Plans to bring self-driving autonomous vehicles to D.C. may be taking a detour.
News4 has learned a key report that would pave the way for the cars to start service is being held back.
Waymo vehicles have been tested on the streets of D.C. – with a driver as backup – for more than a year now. The company was hoping to start picking up passengers without a driver by next year. But now plans are stuck in neutral.
D.C. Councilmember Charles Allen, who chairs the Committee on Transportation and the Environment, told News4 a report that would allow his committee to advance the autonomous testing and then potentially start passenger service is nowhere to be found.

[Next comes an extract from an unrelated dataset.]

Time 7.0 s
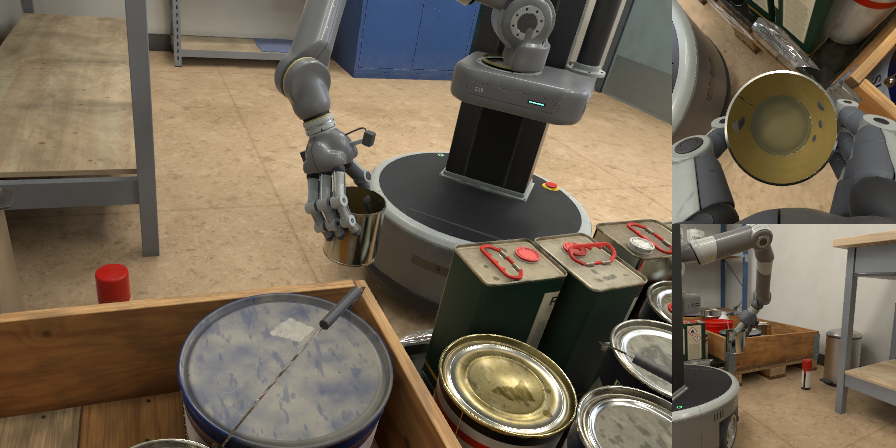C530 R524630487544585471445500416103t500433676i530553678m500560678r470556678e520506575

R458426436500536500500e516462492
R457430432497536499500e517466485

“For the past year, we have been targeting sometime around now, this fall, getting that type of report and review from DDOT, from the mayor’s office, and we were told about a month ago that it’s not coming,” Allen said.
Allen says the reason D.C.’s Department of Transportation gave him for the lack of a report is federal budget cuts to the District that froze the ability to produce the report.
DDOT said it will continue work to draft the autonomous vehicle report and explore deployment considerations as the process moves forward. But they gave no timetable.
Allen said there are still many other issues that have to be figured out before Waymo cars can start full operations.
“If there is a collision – and there likely will be some collision somewhere – how do you hold someone liable and who do you hold liable for the damages to help make someone right? Is it the owner of the vehicle? Is it the computer coder? Is it the manufacturer?” he asked.
Waymo has been investigated by the National Highway Traffic Safety administration for a number of minor collisions that potentially violated traffic safety laws. NHTSA has since closed those investigations.
Waymo declined News4’s request for an interview but said us their safe driving record, with more than 10 million rides serviced, speaks for itself.
Despite potential roadblocks, Allen said he believes autonomous vehicles without drivers will eventually operate on D.C. streets.
“I do. I think that’s where we are seeing other cities and other places move. Do I think it’s going to take over the entire fleet of vehicles? I don’t,” he said.
Waymo is currently picking up passengers in L.A., Phoenix, San Francisco, Atlanta and Austin.
For now, if you were hoping to catch your own autonomous ride in D.C., you’ll have to wait a while longer for your trip.